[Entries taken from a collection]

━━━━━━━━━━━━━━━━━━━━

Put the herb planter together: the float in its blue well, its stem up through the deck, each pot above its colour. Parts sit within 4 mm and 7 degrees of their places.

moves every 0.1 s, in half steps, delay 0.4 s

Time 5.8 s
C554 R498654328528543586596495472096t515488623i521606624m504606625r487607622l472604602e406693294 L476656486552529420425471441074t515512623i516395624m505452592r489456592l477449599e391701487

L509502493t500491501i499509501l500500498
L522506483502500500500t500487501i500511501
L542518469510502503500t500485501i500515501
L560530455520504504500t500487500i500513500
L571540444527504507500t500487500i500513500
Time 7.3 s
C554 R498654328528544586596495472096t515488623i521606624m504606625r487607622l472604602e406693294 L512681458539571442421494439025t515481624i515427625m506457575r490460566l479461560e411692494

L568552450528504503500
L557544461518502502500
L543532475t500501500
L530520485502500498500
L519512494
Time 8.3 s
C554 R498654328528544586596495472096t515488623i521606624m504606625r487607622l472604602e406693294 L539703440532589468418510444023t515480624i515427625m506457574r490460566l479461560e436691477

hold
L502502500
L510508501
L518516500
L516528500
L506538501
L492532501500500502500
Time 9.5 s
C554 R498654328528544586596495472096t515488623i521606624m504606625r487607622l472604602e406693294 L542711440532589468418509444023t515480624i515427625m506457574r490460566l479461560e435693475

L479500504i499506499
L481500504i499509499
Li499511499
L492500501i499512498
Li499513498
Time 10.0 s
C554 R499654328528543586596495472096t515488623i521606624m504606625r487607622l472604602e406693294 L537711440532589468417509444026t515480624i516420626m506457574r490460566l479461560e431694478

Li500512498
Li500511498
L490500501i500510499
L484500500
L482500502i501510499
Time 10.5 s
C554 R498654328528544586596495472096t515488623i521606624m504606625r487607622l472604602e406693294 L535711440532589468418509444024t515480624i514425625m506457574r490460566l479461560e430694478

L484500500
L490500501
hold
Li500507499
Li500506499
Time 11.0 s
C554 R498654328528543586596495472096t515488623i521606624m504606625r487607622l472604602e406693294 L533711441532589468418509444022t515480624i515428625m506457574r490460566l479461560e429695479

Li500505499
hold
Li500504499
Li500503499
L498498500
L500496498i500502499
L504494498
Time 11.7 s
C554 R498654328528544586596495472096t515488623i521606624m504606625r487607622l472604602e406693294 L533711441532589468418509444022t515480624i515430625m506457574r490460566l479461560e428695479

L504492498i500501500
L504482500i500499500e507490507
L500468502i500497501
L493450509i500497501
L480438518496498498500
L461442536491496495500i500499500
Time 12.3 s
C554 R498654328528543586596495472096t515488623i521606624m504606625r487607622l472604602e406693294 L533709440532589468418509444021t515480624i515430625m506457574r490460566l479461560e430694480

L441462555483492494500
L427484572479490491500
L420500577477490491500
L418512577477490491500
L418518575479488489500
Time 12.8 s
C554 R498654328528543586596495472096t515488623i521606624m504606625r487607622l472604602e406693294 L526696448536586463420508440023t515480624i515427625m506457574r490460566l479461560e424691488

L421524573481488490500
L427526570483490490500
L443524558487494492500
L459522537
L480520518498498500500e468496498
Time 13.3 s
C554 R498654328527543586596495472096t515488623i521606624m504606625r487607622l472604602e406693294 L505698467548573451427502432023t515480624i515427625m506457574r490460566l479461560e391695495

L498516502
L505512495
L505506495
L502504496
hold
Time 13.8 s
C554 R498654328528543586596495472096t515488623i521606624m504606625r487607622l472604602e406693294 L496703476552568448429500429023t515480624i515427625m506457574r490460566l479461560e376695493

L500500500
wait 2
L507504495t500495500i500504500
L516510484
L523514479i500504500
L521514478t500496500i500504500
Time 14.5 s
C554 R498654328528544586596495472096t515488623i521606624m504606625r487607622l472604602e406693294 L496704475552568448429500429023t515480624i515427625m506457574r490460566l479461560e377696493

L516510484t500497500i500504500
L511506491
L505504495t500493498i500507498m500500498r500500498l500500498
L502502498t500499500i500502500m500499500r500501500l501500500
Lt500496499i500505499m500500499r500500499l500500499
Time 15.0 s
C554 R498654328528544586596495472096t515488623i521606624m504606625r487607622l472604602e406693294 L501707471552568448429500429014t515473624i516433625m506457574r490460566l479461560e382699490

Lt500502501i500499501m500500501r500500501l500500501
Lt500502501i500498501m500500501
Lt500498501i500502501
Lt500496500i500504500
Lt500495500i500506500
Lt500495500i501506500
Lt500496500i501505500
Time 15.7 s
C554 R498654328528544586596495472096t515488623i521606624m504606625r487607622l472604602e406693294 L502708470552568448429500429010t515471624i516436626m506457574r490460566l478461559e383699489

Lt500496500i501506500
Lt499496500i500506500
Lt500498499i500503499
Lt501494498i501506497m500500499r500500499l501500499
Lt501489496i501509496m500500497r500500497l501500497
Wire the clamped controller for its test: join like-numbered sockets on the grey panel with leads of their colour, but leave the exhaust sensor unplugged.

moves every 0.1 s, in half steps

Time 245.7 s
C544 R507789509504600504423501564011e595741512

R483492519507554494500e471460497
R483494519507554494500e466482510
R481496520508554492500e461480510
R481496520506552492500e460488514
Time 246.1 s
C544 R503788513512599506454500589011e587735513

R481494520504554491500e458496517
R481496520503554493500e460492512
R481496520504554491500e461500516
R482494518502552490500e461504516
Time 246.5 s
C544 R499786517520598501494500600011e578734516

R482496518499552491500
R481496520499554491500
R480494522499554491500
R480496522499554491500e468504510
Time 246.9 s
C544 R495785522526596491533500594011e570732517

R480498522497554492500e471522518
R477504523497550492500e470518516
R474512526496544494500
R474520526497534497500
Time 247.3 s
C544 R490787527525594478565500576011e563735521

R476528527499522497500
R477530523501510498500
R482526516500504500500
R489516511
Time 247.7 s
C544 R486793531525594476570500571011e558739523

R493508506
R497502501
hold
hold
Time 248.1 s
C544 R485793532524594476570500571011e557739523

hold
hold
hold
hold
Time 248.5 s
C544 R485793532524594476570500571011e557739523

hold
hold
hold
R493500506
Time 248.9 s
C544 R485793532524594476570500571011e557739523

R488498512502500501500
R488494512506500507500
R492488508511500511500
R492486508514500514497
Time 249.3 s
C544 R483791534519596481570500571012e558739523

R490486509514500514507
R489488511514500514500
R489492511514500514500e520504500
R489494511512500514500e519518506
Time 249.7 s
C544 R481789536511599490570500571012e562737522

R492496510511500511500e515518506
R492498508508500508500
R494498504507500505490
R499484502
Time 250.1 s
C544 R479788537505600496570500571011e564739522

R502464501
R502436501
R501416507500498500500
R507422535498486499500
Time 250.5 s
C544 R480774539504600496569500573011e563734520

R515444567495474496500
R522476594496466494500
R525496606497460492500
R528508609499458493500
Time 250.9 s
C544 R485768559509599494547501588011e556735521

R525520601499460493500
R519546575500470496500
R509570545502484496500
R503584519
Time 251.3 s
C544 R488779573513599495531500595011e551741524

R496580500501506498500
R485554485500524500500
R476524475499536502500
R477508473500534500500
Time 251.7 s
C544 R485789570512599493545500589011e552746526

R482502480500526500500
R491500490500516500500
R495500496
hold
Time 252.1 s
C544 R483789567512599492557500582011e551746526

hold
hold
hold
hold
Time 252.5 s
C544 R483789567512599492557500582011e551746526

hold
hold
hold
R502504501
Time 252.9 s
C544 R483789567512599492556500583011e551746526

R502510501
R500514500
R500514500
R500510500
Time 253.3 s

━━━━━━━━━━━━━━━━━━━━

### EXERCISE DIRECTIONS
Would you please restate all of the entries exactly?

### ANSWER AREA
Put the herb planter together: the float in its blue well, its stem up through the deck, each pot above its colour. Parts sit within 4 mm and 7 degrees of their places.

moves every 0.1 s, in half steps, delay 0.4 s

Time 5.8 s
C554 R498654328528543586596495472096t515488623i521606624m504606625r487607622l472604602e406693294 L476656486552529420425471441074t515512623i516395624m505452592r489456592l477449599e391701487

L509502493t500491501i499509501l500500498
L522506483502500500500t500487501i500511501
L542518469510502503500t500485501i500515501
L560530455520504504500t500487500i500513500
L571540444527504507500t500487500i500513500
Time 7.3 s
C554 R498654328528544586596495472096t515488623i521606624m504606625r487607622l472604602e406693294 L512681458539571442421494439025t515481624i515427625m506457575r490460566l479461560e411692494

L568552450528504503500
L557544461518502502500
L543532475t500501500
L530520485502500498500
L519512494
Time 8.3 s
C554 R498654328528544586596495472096t515488623i521606624m504606625r487607622l472604602e406693294 L539703440532589468418510444023t515480624i515427625m506457574r490460566l479461560e436691477

hold
L502502500
L510508501
L518516500
L516528500
L506538501
L492532501500500502500
Time 9.5 s
C554 R498654328528544586596495472096t515488623i521606624m504606625r487607622l472604602e406693294 L542711440532589468418509444023t515480624i515427625m506457574r490460566l479461560e435693475

L479500504i499506499
L481500504i499509499
Li499511499
L492500501i499512498
Li499513498
Time 10.0 s
C554 R499654328528543586596495472096t515488623i521606624m504606625r487607622l472604602e406693294 L537711440532589468417509444026t515480624i516420626m506457574r490460566l479461560e431694478

Li500512498
Li500511498
L490500501i500510499
L484500500
L482500502i501510499
Time 10.5 s
C554 R498654328528544586596495472096t515488623i521606624m504606625r487607622l472604602e406693294 L535711440532589468418509444024t515480624i514425625m506457574r490460566l479461560e430694478

L484500500
L490500501
hold
Li500507499
Li500506499
Time 11.0 s
C554 R498654328528543586596495472096t515488623i521606624m504606625r487607622l472604602e406693294 L533711441532589468418509444022t515480624i515428625m506457574r490460566l479461560e429695479

Li500505499
hold
Li500504499
Li500503499
L498498500
L500496498i500502499
L504494498
Time 11.7 s
C554 R498654328528544586596495472096t515488623i521606624m504606625r487607622l472604602e406693294 L533711441532589468418509444022t515480624i515430625m506457574r490460566l479461560e428695479

L504492498i500501500
L504482500i500499500e507490507
L500468502i500497501
L493450509i500497501
L480438518496498498500
L461442536491496495500i500499500
Time 12.3 s
C554 R498654328528543586596495472096t515488623i521606624m504606625r487607622l472604602e406693294 L533709440532589468418509444021t515480624i515430625m506457574r490460566l479461560e430694480

L441462555483492494500
L427484572479490491500
L420500577477490491500
L418512577477490491500
L418518575479488489500
Time 12.8 s
C554 R498654328528543586596495472096t515488623i521606624m504606625r487607622l472604602e406693294 L526696448536586463420508440023t515480624i515427625m506457574r490460566l479461560e424691488

L421524573481488490500
L427526570483490490500
L443524558487494492500
L459522537
L480520518498498500500e468496498
Time 13.3 s
C554 R498654328527543586596495472096t515488623i521606624m504606625r487607622l472604602e406693294 L505698467548573451427502432023t515480624i515427625m506457574r490460566l479461560e391695495

L498516502
L505512495
L505506495
L502504496
hold
Time 13.8 s
C554 R498654328528543586596495472096t515488623i521606624m504606625r487607622l472604602e406693294 L496703476552568448429500429023t515480624i515427625m506457574r490460566l479461560e376695493

L500500500
wait 2
L507504495t500495500i500504500
L516510484
L523514479i500504500
L521514478t500496500i500504500
Time 14.5 s
C554 R498654328528544586596495472096t515488623i521606624m504606625r487607622l472604602e406693294 L496704475552568448429500429023t515480624i515427625m506457574r490460566l479461560e377696493

L516510484t500497500i500504500
L511506491
L505504495t500493498i500507498m500500498r500500498l500500498
L502502498t500499500i500502500m500499500r500501500l501500500
Lt500496499i500505499m500500499r500500499l500500499
Time 15.0 s
C554 R498654328528544586596495472096t515488623i521606624m504606625r487607622l472604602e406693294 L501707471552568448429500429014t515473624i516433625m506457574r490460566l479461560e382699490

Lt500502501i500499501m500500501r500500501l500500501
Lt500502501i500498501m500500501
Lt500498501i500502501
Lt500496500i500504500
Lt500495500i500506500
Lt500495500i501506500
Lt500496500i501505500
Time 15.7 s
C554 R498654328528544586596495472096t515488623i521606624m504606625r487607622l472604602e406693294 L502708470552568448429500429010t515471624i516436626m506457574r490460566l478461559e383699489

Lt500496500i501506500
Lt499496500i500506500
Lt500498499i500503499
Lt501494498i501506497m500500499r500500499l501500499
Lt501489496i501509496m500500497r500500497l501500497
Wire the clamped controller for its test: join like-numbered sockets on the grey panel with leads of their colour, but leave the exhaust sensor unplugged.

moves every 0.1 s, in half steps

Time 245.7 s
C544 R507789509504600504423501564011e595741512

R483492519507554494500e471460497
R483494519507554494500e466482510
R481496520508554492500e461480510
R481496520506552492500e460488514
Time 246.1 s
C544 R503788513512599506454500589011e587735513

R481494520504554491500e458496517
R481496520503554493500e460492512
R481496520504554491500e461500516
R482494518502552490500e461504516
Time 246.5 s
C544 R499786517520598501494500600011e578734516

R482496518499552491500
R481496520499554491500
R480494522499554491500
R480496522499554491500e468504510
Time 246.9 s
C544 R495785522526596491533500594011e570732517

R480498522497554492500e471522518
R477504523497550492500e470518516
R474512526496544494500
R474520526497534497500
Time 247.3 s
C544 R490787527525594478565500576011e563735521

R476528527499522497500
R477530523501510498500
R482526516500504500500
R489516511
Time 247.7 s
C544 R486793531525594476570500571011e558739523

R493508506
R497502501
hold
hold
Time 248.1 s
C544 R485793532524594476570500571011e557739523

hold
hold
hold
hold
Time 248.5 s
C544 R485793532524594476570500571011e557739523

hold
hold
hold
R493500506
Time 248.9 s
C544 R485793532524594476570500571011e557739523

R488498512502500501500
R488494512506500507500
R492488508511500511500
R492486508514500514497
Time 249.3 s
C544 R483791534519596481570500571012e558739523

R490486509514500514507
R489488511514500514500
R489492511514500514500e520504500
R489494511512500514500e519518506
Time 249.7 s
C544 R481789536511599490570500571012e562737522

R492496510511500511500e515518506
R492498508508500508500
R494498504507500505490
R499484502
Time 250.1 s
C544 R479788537505600496570500571011e564739522

R502464501
R502436501
R501416507500498500500
R507422535498486499500
Time 250.5 s
C544 R480774539504600496569500573011e563734520

R515444567495474496500
R522476594496466494500
R525496606497460492500
R528508609499458493500
Time 250.9 s
C544 R485768559509599494547501588011e556735521

R525520601499460493500
R519546575500470496500
R509570545502484496500
R503584519
Time 251.3 s
C544 R488779573513599495531500595011e551741524

R496580500501506498500
R485554485500524500500
R476524475499536502500
R477508473500534500500
Time 251.7 s
C544 R485789570512599493545500589011e552746526

R482502480500526500500
R491500490500516500500
R495500496
hold
Time 252.1 s
C544 R483789567512599492557500582011e551746526

hold
hold
hold
hold
Time 252.5 s
C544 R483789567512599492557500582011e551746526

hold
hold
hold
R502504501
Time 252.9 s
C544 R483789567512599492556500583011e551746526

R502510501
R500514500
R500514500
R500510500
Time 253.3 s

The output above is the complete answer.